The share market was poised to end the week on a high note after upbeat retail sales news helped soothe concerns about the pace of the recovery.
The S&P/ASX 200 regained the 6000 level for the first time in more than a week, rising 66 points or 1.1 per cent to 6002 by mid-session. The index fell as low as 5720 earlier this week after the US Federal Reserve warned the recovery from pandemic lockdowns will be long and hard.
A finish around these levels would deliver a weekly return of roughly 145 points or 2.5 per cent. The market staged its biggest rally in ten weeks on Tuesday, rising 3.9 per cent after the Fed announced fresh support for financial markets.
Consumer stocks led the rally following well-received trading updates from retailers Nick Scali and Adairs. Nick Scali jumped 21.9 per cent after announcing a surge in custom since reopening its furniture showrooms. Pent-up demand saw sales orders increase 54 per cent during May and June from the same period last year. Linen retailer Adairs put on 12.4 per cent on news of a 92.6 per cent increase in online sales in the second half of the financial year.
Retail turnover rebounded by a record amount last month, according to preliminary figures released this morning by the Australian Bureau of Statistics. Sales surged 16.3 per cent, the biggest jump in the survey’s 38-year history. Turnover was 5.3 per cent higher than the same period last year.
Also helping sentiment was news the minimum wage will increase by $13 this year to $753.80 a week. Bargain-hunters swooped on consumer stocks a day after grim jobs data triggered a sell-off. Flight Centre climbed 7.2 per cent, Seven West Media 6.5 per cent, Collins Foods 5.3 per cent, Crown Resorts 5.3 per cent and Star Entertainment 3.7 per cent.
Estia Health was among the index’s best performers, bouncing 5.6 per cent as the selling pressure appeared to lift ahead of the aged care home operator’s eviction from the S&P/ASX 200 on Monday. Other companies facing the drop are HUB24, Jumbo Interactive, Mayne Pharma, Pilbara Minerals and Pinnacle Investment Management. Among those replacing them, Mesoblast put on 4.6 per cent, Megaport 2.6 per cent and Perseus Mining 0.2 per cent.
Among the market heavyweights of the S&P/ASX 20, Transurban gained 3.1 per cent, IAG 2.7 per cent and Goodman Group 2.3 per cent. Brambles sagged 1.3 per cent, Suncorp 1.2 per cent, BHP 0.7 per cent and Rio Tinto 0.7 per cent. The big four banks were mixed, with ANZ down 0.4 per cent and the other three up between 0.8 and 0.9 per cent.
US stocks finished near flat overnight after disappointing jobless claims data and an uptick in coronavirus infections dampened risk appetite. The S&P 500 edged up 0.06 per cent or less than two points. The Dow eased 40 points or 0.15 per cent. Index futures fluctuated this morning. Dow futures briefly rallied 100 points and were lately ahead 49 points or 0.2 per cent.
The mood here was brighter than in Asia, where Hong Kong’s Hang Seng eased 0.1 per cent, Japan’s Nikkei added 0.1 per cent and China’s Shanghai Composite rose 0.4 per cent.
Oil extended overnight gains built on news of an OPEC crackdown on member states enforcing production limits. Brent crude rose 31 cents or 0.8 per cent this morning to $US41.82 a barrel.

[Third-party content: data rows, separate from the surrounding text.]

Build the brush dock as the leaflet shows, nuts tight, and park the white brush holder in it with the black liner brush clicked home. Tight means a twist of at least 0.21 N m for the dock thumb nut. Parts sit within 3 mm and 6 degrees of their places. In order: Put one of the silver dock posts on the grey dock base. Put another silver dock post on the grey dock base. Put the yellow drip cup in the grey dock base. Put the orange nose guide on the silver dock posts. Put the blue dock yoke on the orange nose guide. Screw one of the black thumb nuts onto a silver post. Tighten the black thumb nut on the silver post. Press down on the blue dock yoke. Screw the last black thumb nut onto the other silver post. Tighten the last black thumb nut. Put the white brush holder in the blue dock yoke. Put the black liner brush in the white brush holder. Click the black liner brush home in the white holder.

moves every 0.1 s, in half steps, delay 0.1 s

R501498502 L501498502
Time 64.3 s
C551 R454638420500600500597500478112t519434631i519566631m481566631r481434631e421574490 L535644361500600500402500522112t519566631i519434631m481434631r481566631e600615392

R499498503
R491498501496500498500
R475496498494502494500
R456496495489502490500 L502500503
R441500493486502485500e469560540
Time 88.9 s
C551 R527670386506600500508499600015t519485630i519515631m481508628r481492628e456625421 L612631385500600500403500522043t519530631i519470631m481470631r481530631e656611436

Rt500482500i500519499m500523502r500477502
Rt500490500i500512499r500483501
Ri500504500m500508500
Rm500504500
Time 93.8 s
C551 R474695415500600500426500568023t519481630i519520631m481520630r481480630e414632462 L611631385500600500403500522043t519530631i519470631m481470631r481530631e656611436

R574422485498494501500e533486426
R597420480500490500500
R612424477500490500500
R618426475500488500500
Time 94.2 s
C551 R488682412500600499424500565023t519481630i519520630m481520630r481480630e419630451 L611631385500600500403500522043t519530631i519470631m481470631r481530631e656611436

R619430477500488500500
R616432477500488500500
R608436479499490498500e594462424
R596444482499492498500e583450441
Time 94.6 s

Gold tacked on $3.30 or 0.2 per cent to $US1,734.40 an ounce.
The dollar edged up 0.03 per cent to 68.53 US cents.
What’s hot today and what’s not:
Hot today: Cardinal Resources (ASX:CDV) hit a two-and-a-half-year peak after the Africa-focussed gold miner announced a takeover offer from Shandong Gold. The share price ran 27.5 per cent from 46.5 cents yesterday to just below the offer price of 60 cents. Cardinal’s board of directors unanimously recommended the offer, which significantly trumps an indicative offer of 45.7 cents from Nord Gold back in March. Cardinal CEO Archie Koimtsidis said the offer was “an opportunity for shareholders to crystalise their investment in Cardinal at an attractive price”.
Not today: News of delays in developing a project execution plan sent shares in Clean TeQ (ASX:CLQ) to a ten-week low. The company revealed it had been unable to secure financing for its Sunrise nickel-cobalt project and was introducing a slew of cost-cutting measures while the search continued. Measures to preserve cash included standing down several work teams, a pay freeze, cutting director fees salaries for key managers. CEO Sam Riggall said the company remained committed to developing the project once funding was secured. The share price slumped 12.9 per cent to 15 cents.